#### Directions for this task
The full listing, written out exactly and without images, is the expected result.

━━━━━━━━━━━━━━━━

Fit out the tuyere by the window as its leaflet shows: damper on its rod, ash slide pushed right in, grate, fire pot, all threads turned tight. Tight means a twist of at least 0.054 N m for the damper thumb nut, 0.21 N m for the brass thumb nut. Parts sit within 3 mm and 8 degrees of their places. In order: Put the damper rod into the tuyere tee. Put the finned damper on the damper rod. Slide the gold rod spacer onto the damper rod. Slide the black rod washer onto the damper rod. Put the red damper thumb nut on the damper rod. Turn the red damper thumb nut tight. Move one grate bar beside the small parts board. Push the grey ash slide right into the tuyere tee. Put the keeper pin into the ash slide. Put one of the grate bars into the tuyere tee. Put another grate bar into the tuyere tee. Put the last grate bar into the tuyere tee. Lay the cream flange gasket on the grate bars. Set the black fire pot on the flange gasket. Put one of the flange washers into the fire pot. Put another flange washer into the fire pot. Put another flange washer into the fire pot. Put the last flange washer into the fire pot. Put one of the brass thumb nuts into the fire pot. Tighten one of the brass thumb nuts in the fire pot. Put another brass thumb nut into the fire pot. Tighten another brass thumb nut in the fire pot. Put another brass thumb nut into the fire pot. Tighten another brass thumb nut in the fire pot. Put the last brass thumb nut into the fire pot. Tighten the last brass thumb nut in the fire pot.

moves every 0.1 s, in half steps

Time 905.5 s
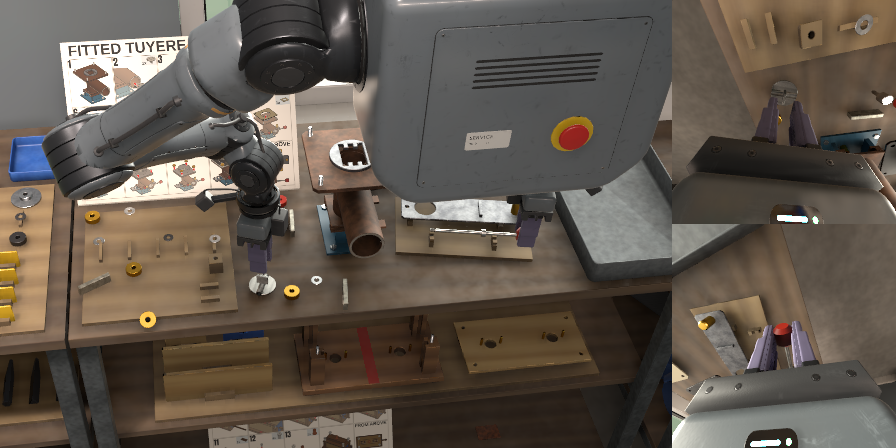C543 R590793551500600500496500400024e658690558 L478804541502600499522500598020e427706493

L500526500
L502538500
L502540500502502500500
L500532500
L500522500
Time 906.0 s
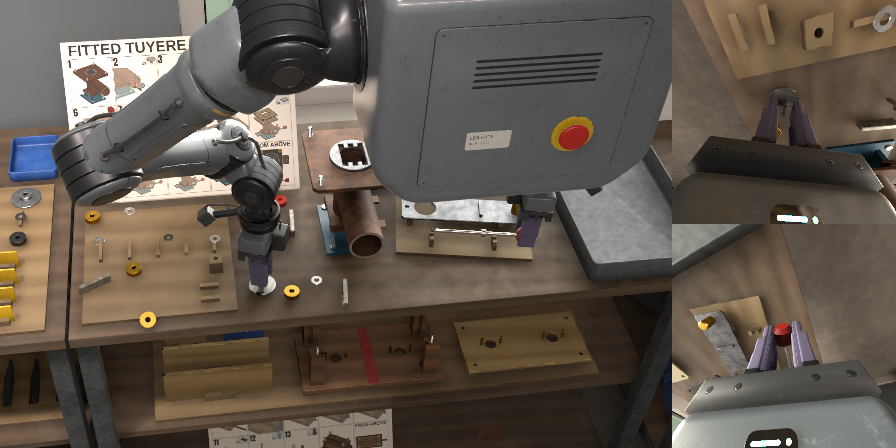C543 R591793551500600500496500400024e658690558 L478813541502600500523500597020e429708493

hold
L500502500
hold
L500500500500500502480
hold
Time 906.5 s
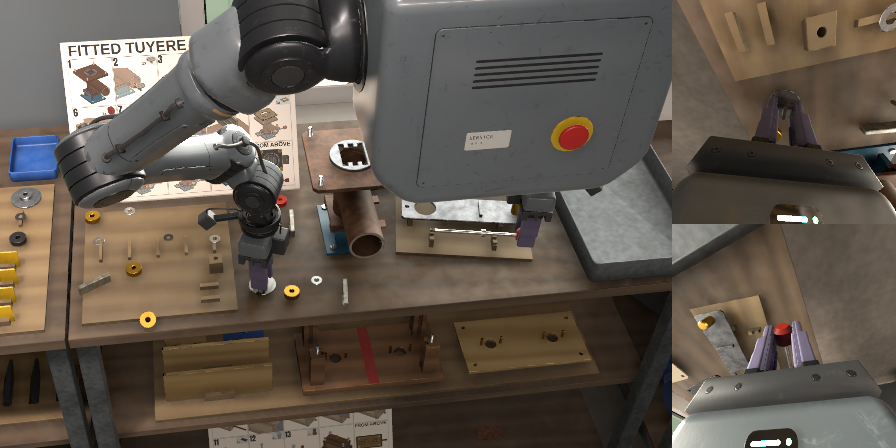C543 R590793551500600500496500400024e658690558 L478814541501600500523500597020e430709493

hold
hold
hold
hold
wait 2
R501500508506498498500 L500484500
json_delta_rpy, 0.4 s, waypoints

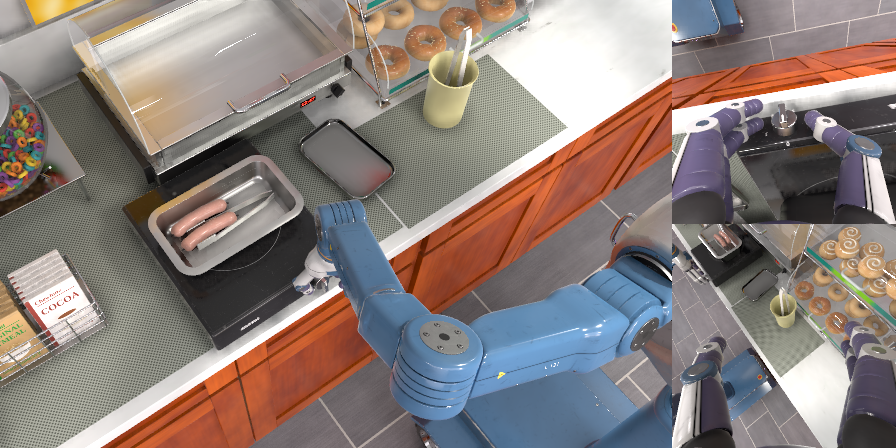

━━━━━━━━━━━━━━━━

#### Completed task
Fit out the tuyere by the window as its leaflet shows: damper on its rod, ash slide pushed right in, grate, fire pot, all threads turned tight. Tight means a twist of at least 0.054 N m for the damper thumb nut, 0.21 N m for the brass thumb nut. Parts sit within 3 mm and 8 degrees of their places. In order: Put the damper rod into the tuyere tee. Put the finned damper on the damper rod. Slide the gold rod spacer onto the damper rod. Slide the black rod washer onto the damper rod. Put the red damper thumb nut on the damper rod. Turn the red damper thumb nut tight. Move one grate bar beside the small parts board. Push the grey ash slide right into the tuyere tee. Put the keeper pin into the ash slide. Put one of the grate bars into the tuyere tee. Put another grate bar into the tuyere tee. Put the last grate bar into the tuyere tee. Lay the cream flange gasket on the grate bars. Set the black fire pot on the flange gasket. Put one of the flange washers into the fire pot. Put another flange washer into the fire pot. Put another flange washer into the fire pot. Put the last flange washer into the fire pot. Put one of the brass thumb nuts into the fire pot. Tighten one of the brass thumb nuts in the fire pot. Put another brass thumb nut into the fire pot. Tighten another brass thumb nut in the fire pot. Put another brass thumb nut into the fire pot. Tighten another brass thumb nut in the fire pot. Put the last brass thumb nut into the fire pot. Tighten the last brass thumb nut in the fire pot.

moves every 0.1 s, in half steps

Time 905.5 s
C543 R590793551500600500496500400024e658690558 L478804541502600499522500598020e427706493

L500526500
L502538500
L502540500502502500500
L500532500
L500522500
Time 906.0 s
C543 R591793551500600500496500400024e658690558 L478813541502600500523500597020e429708493

hold
L500502500
hold
L500500500500500502480
hold
Time 906.5 s
C543 R590793551500600500496500400024e658690558 L478814541501600500523500597020e430709493

hold
hold
hold
hold
wait 2
R501500508506498498500 L500484500
json_delta_rpy, 0.4 s, waypoints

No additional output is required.